After going through several layers of convolution and pooling, the learned features are combined and fed to a regular fully connected neural network, which may itself consist of several layers. The fully connected layers map high-level features to semantic labels. They essentially convert the reduced 2D feature vectors into scalar values (i.e., 1D feature vectors). The fully connected layers usually contain the bulk of the tunable parameters of a CNN. CNNs are trained using gradient descent methods [30], usually the error-based backpropagation algorithms.

Scope and Outline of Survey

The focus of this paper is on monocular vision techniques (i.e., approaches based only on 2D images as input data). Although deep learning models based on 3D or RGB-D images are becoming popular in visual recognition tasks—and in some cases they provide better recognition performance than 2D approaches, especially in tasks such as depth perception, shape analysis and scene reconstruction [21]—computational requirements and scarcity of training data limit their utility in applications such as robotics and visual SLAM. Moreover, the simplicity of 2D images make them more compelling for recognition tasks. This paper presents neural architectural design techniques that exploit spatial topology of 2D images and their correlation with CNN components such as 2D convolution filters and feature maps. A discussion of common data sets and performance comparisons are out of scope of the current work. In addition, deep learning approaches that utilize representation priors in the form of compositional part models [22] and realistic computer graphics models [23] are not covered in this survey.
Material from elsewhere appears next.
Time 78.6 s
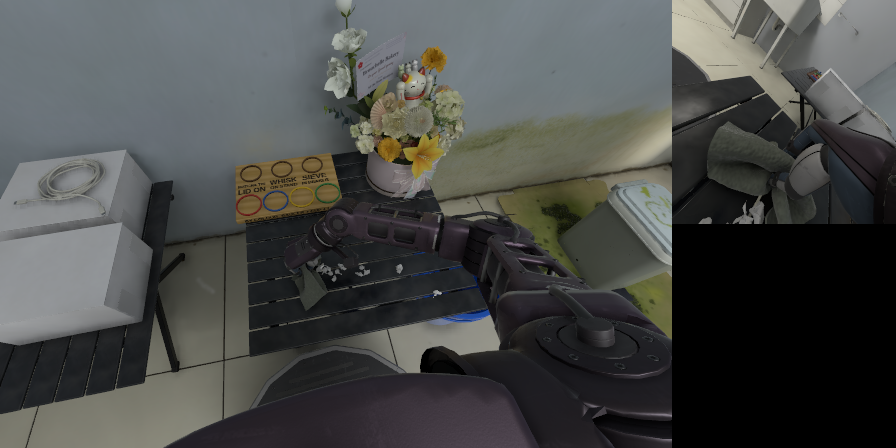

Instead, the main focus is on approaches that rely on internal representation schemes and special architectural configurations of CNNs for learning geometric transformations.
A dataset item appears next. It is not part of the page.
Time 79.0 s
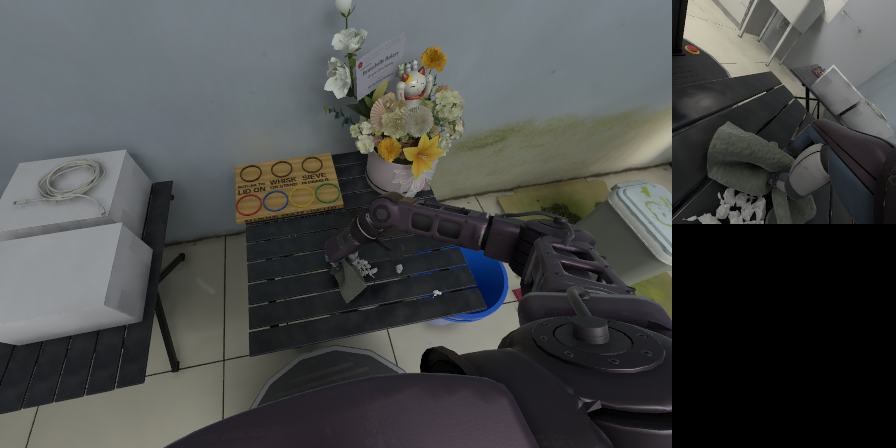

The remainder of this paper is set out as follows. In “Geometric Transformation Invariance in Deep Convolutional Neural Networks”, we present a general overview of invariant feature representation in deep CNNs. A comprehensive discussion of state-of-the-art techniques for encoding geometric transformation in CNN models is presented in “Specialized CNN Architectures for Geometric Transform-Invariant Representation”. The surveyed approaches have been grouped into three broad categories. The first group of approaches is primarily focused on architectures that embed special elements into CNN models to model affine and arbitrary geometric transformations. The second group of methods model single transformations: rotation, scale and projective transformations. Lastly, the third family of approaches focuses mainly on techniques that exploit group theory to provide a compact, invariant representations for a specific set of geometric transformations. “Emerging Trends and Future Research Directions” briefly discusses current trends and future research directions. In “Summary and Conclusion”, we conclude by summarizing the main issues covered in the paper.

Geometric Transformation Invariance in Deep Convolutional Neural Networks

Transformation-Invariant Feature Representation in CNN

The main mechanisms responsible for transformation invariance in CNN are the convolution and subsampling operations. As already mentioned above, each filter has shared weights which essentially allows it to learn its own instance of a feature map. In general, filters containing different weights generate different features under convolution. Since there are usually thousands of filters in the convolution layers, several independent feature maps are generated for each layer. The CNN is fundamentally endowed with translation invariance, because the feature maps generated by convolution are shifted over the entire pixel space—allowing useful features to be detected irrespective of their location in the image.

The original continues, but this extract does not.